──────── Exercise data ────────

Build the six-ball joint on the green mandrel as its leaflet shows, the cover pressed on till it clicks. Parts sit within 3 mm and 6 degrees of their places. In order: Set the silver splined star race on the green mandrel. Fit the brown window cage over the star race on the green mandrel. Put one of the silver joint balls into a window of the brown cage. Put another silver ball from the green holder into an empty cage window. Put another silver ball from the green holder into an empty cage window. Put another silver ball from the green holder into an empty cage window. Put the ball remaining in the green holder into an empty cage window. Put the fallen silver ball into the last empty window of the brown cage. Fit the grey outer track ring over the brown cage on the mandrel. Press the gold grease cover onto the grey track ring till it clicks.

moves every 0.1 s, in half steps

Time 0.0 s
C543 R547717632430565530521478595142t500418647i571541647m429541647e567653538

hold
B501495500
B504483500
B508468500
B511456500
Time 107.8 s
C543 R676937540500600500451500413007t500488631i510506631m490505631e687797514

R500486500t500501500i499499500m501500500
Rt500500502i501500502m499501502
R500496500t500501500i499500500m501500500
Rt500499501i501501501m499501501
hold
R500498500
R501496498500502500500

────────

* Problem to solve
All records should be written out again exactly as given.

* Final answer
Build the six-ball joint on the green mandrel as its leaflet shows, the cover pressed on till it clicks. Parts sit within 3 mm and 6 degrees of their places. In order: Set the silver splined star race on the green mandrel. Fit the brown window cage over the star race on the green mandrel. Put one of the silver joint balls into a window of the brown cage. Put another silver ball from the green holder into an empty cage window. Put another silver ball from the green holder into an empty cage window. Put another silver ball from the green holder into an empty cage window. Put the ball remaining in the green holder into an empty cage window. Put the fallen silver ball into the last empty window of the brown cage. Fit the grey outer track ring over the brown cage on the mandrel. Press the gold grease cover onto the grey track ring till it clicks.

moves every 0.1 s, in half steps

Time 0.0 s
C543 R547717632430565530521478595142t500418647i571541647m429541647e567653538

hold
B501495500
B504483500
B508468500
B511456500
Time 107.8 s
C543 R676937540500600500451500413007t500488631i510506631m490505631e687797514

R500486500t500501500i499499500m501500500
Rt500500502i501500502m499501502
R500496500t500501500i499500500m501500500
Rt500499501i501501501m499501501
hold
R500498500
R501496498500502500500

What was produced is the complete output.